Une partie de la drogue peut-elle servir à rémunérer des indics? Claude Cancès le concède. «Je ne sais pas si ça se fait encore, mais à mon époque, on donnait un petit peu de haschisch ou de cocaïne aux indics pour leur consommation personnelle». Il reconnaît ainsi avoir vu disparaître des petits paquets de 2 ou 3 kg lorsqu’il était aux affaires.
La pratique a longtemps été taboue. Mais depuis quelques années, certains policiers sont passés aux aveux. «Quand un tonton [un indic] donne une belle affaire de stupéfiants, on lui rétrocède une petite partie de la drogue saisie. C’est 10 %. Sur 1 kg, cela lui fait 100 grammes d’héroïne ou de coke pure à écouler. On est dans l’illégalité totale, mais c’est la règle et tout le monde le sait», expliquait par exemple Patrick Mauduit, chef de groupe à la police judiciaire de Paris, au Point en 2002. «Je crois qu’avec les polémiques Neyret et autres, tout cela a disparu», assure Claude Cancès.
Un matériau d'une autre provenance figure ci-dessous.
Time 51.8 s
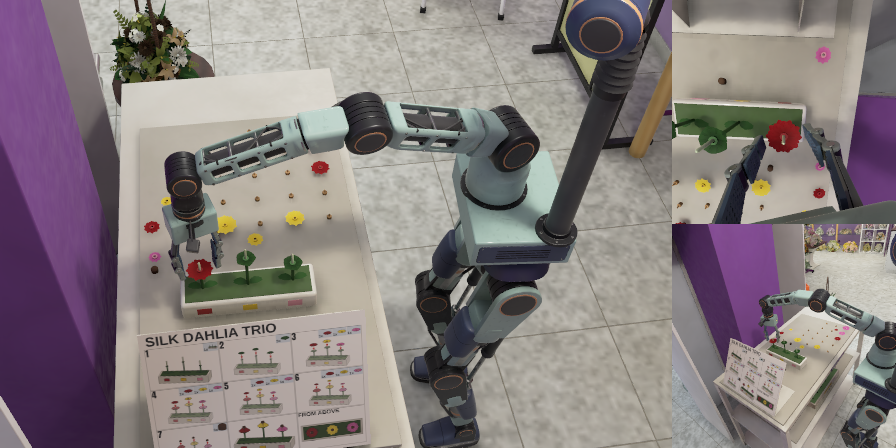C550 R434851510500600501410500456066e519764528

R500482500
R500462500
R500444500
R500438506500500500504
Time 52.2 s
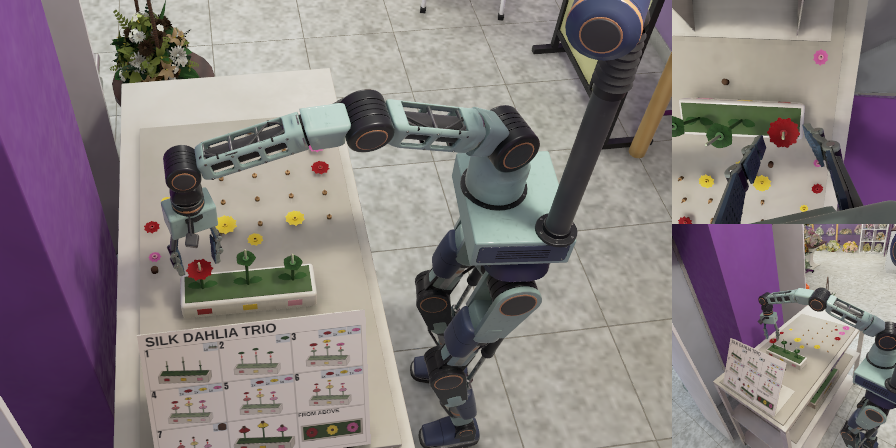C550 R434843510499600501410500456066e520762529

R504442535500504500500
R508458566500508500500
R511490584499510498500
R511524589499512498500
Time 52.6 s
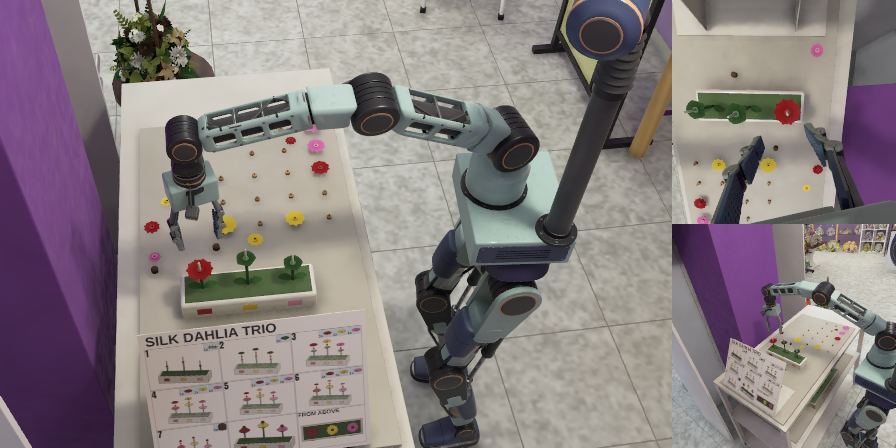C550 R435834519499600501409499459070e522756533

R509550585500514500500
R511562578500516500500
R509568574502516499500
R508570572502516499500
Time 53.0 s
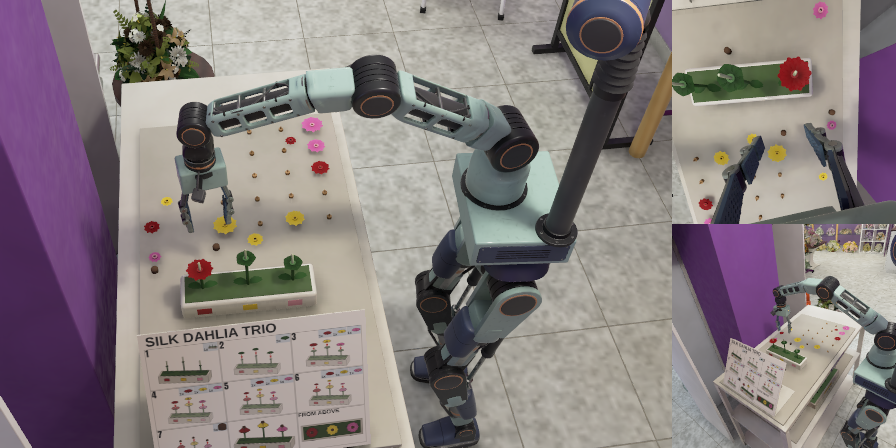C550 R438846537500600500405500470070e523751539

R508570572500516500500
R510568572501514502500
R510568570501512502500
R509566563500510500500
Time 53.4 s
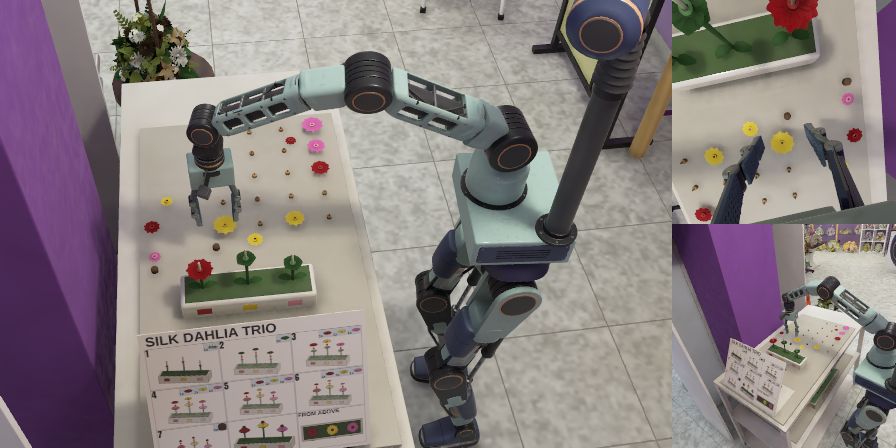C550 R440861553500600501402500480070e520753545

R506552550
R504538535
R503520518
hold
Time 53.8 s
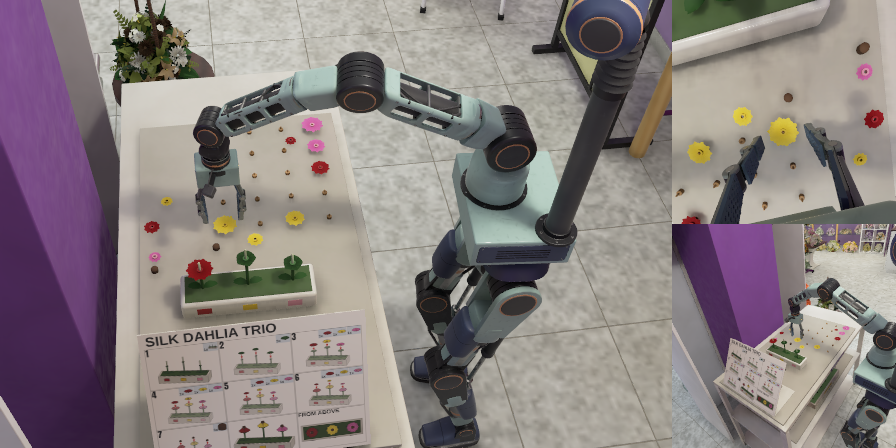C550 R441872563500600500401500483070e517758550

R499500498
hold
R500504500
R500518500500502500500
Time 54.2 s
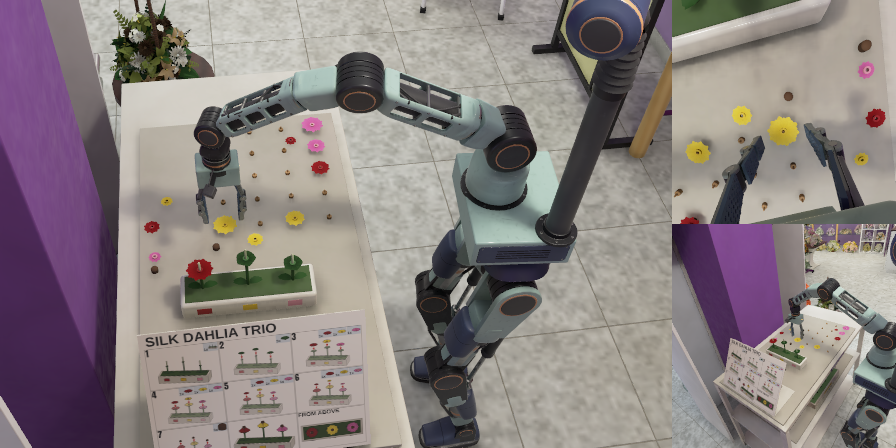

Officiellement, la pratique est interdite. La loi sur la sécurité de 2004, dite Perben II, est censée encadrer la rémunération des «tontons». «Que sur des saisies, il y ait quelques fois quelques prélèvements pour constituer un trésor de guerre et monnayer ensuite des indics, c’est possible même si c’est rare», répond à L’Express Thierry Colombié, chercheur au CNRS et spécialiste du grand banditisme. L’ampleur de la cocaïne disparue constatée jeudi ne semble pas la lier à cette pratique.